Oh my gosh! Wrapping things up at work is keeping me so busy. Everyone wants to get in those last minute requests before the transitions fully take place and before I walk out of these halls, making that final walk against the wind tunnel never to return again…. Okay overly dramatic. I’m going to be down the street and half the people I work with have my personal number. It’s not like I’m never going to be around those buildings again and hopefully I’ll still see a lot of these folks in the evenings on occasion. In the meantime there’s a lot to get through and I find myself just needing a chance to “tzimmes down now” especially as this is supposed to be a time of the year for me to reflect and work on changing those pesky flaws of character of mine.

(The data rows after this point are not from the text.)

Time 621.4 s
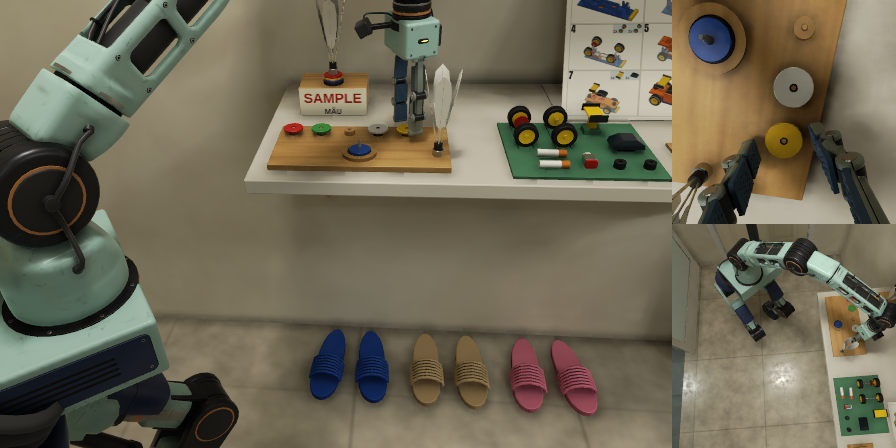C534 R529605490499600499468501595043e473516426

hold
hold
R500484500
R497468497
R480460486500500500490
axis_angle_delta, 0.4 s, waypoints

Rosh Hashanah is almost over, for those of you who didn’t know it’s a two-day new year celebration of the Jewish religion. Most reform Jews really only actively observe the first day but it ends at sundown tonight. As such I decided that I would bring you not one but two recipes celebrating this year. No one at home was up for a big brisket and shebang this year, but in the spirit of needing to simma down and get myself steadied this weekend, I’m bringing you this recipe I’ve developed for a delicious tzimmes.

What is Tzimmes? Good question. Tzimmes is a traditional Jewish dish for the new year of sweetened, stewed carrots with honey. The honey again symbolizes the wish for a sweet new year and good blessings. The carrots are usually cut into round circles to mimic the look of gold coins. Hold the Jew Gold jokes please, the coin imagery is about wishing a prosperous year ahead but that doesn’t have to translate entirely literally. Of course a little extra cash wouldn’t hurt right?

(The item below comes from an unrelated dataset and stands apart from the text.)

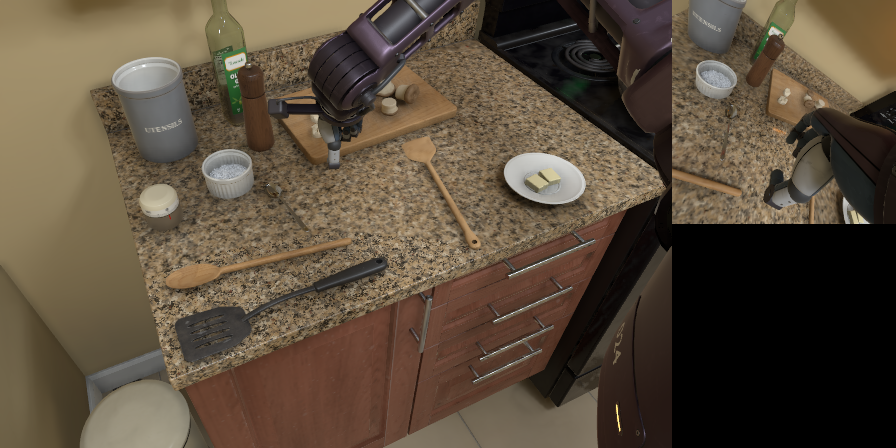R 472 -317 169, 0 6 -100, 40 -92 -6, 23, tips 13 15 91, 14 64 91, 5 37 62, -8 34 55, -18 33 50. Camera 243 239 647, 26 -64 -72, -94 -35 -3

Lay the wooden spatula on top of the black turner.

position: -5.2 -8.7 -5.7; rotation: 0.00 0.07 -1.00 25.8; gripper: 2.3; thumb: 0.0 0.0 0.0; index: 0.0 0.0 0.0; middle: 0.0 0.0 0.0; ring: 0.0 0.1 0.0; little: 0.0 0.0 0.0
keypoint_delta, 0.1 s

Typically this dish is beefed up with additional root vegetables, orange juice and prunes–and the result is usually mushy and sickly sweet. Most recipes I’ve seen call for a great deal of sugar, honey, orange juice and dried fruit. 4 big sources of sugar plus carrots which are a sweeter vegetable. I loved this stuff as a kid and no wonder, but as an adult I started to find most tzimmes a little cloying. Last year I cooked my brisket with it and that helped a bit–the meat added some fat and rich flavors to balance out all the sweet but it really didn’t make the meal any healthier.

This year I balanced out the sweet a bit by using a larger ratio of cranberries to prunes (I love prunes but the cranberries add a tart bite), cutting back on the amount of honey/sugar/orange juice and rounded out the loss of liquid with extra vegetable broth. This is a vegetarian option recipe so you can amp up the flavor a bit by using a chicken or beef broth instead. I also made sure to use as much of a variety of root vegetables as possible, I just love parsnips, and even added in a little rhubarb. Rhubarb typically is spring produce but we have these weird Indian Summers in northern california so I occasionally still find some at the Farmer’s Markets. I debated using some radishes but decided I didn’t want quite that level of peppery bit in the mix. It should still be a sweet dish for the holiday. Finally there’s the matter of whether or not to peel the vegetables.

This is what 1 serving looks like.

The word tzimmes comes from an amalgamation of yiddish words that translates into “for” – “eating” but the word is also synonymous with the idea of “making a fuss” about something. The etymology for this connotation is thought to derive from the fussy nature of preparation for the dish. While cooking it takes very active effort, beforehand you typically would peel and finely chop and dice all the various root veggies. If you want to save yourself some time and get a little bit more in the way of good for you minerals, I say skip this step. For a lot of root vegetables the greatest source of nutrition lies in their outer skins so if you really want to get the best out of your meal for your body this is a great excuse to say buh-bye to tradition and cut 10 minutes off prep time.

What you wind up with using this recipe is a delicious stewed blend of veggies that pair really nicely with some roasted chicken drumettes. That’s how I’m eating dinner tonight to wrap up the holiday. Again this is still a very sweet recipe and I could easily see giving it the thanksgiving treatment and turning it into dessert with just a few marshmallows on top. I bet even the pickiest of vegetable eaters will be happy with this one. As a bonus a single cup serving is about 170 calories which makes it a reasonable side dish or when doubled a great main course.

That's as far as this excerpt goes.